Perdi as contas de quantas vezes já me intrometi em um ato de violência contra criança, na rua. Já chamei o conselho tutelar para denunciar vizinhos que espancavam seus filhos. E farei isso sempre que precisar. Para mim, bater em criança é uma coisa inadmissível, horrível, cruel, injusta e pronto. Sem discussão. Nada justifica.

A questão é que, quando se fala em violência infantil, logo se pensa numa criança tomando porrada. Falo assim bem claramente mesmo, sem florear a coisa, porque esse assunto não pode ser floreado. Criança que sofre abuso físico é criança que toma porrada.

Mas violência física não é a única forma de violência infantil. Na verdade, talvez seja a mais simples de ser combatida, porque ela deixa marca, deixa roxo, deixa marca de cinta, deixa marca de tapa, de beliscão, de cigarro e de todo tipo de baixeza torpe. E, vendo, é mais fácil de saber que está acontecendo. Mas como violência infantil ainda se incluem negligência e violência psicológica ou emocional. E essas são as mais difíceis de serem combatidas. São camufladas. Não deixam marcas visíveis.
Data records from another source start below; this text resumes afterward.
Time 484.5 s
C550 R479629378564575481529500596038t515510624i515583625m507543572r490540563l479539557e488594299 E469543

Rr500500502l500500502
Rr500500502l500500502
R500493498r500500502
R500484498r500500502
E, no entanto, marcam tanto quanto – ou mais… Chego a dizer que a violência emocional, psíquica, chega a ser mais deletéria que a física, porque mexe com o modo como a criança se vê no mundo.

Criança que sofre esse tipo de violência passa a questionar seu valor, a se achar incapaz de ser amada. Ela não entende como aquela pessoa que mais deveria amá-la pode dizer aquelas coisas para ela, ou ameaçá-la, ou tratá-la com desprezo, ou humilhá-la, ou privá-la de amor. Fica pensando “Por que? Por que?” sem que encontre a resposta. Às vezes, como resposta, convence-se de que é porque ela merece. E talvez cresça achando que merece ser tratada assim. E criança alguma merece crescer pensando isso…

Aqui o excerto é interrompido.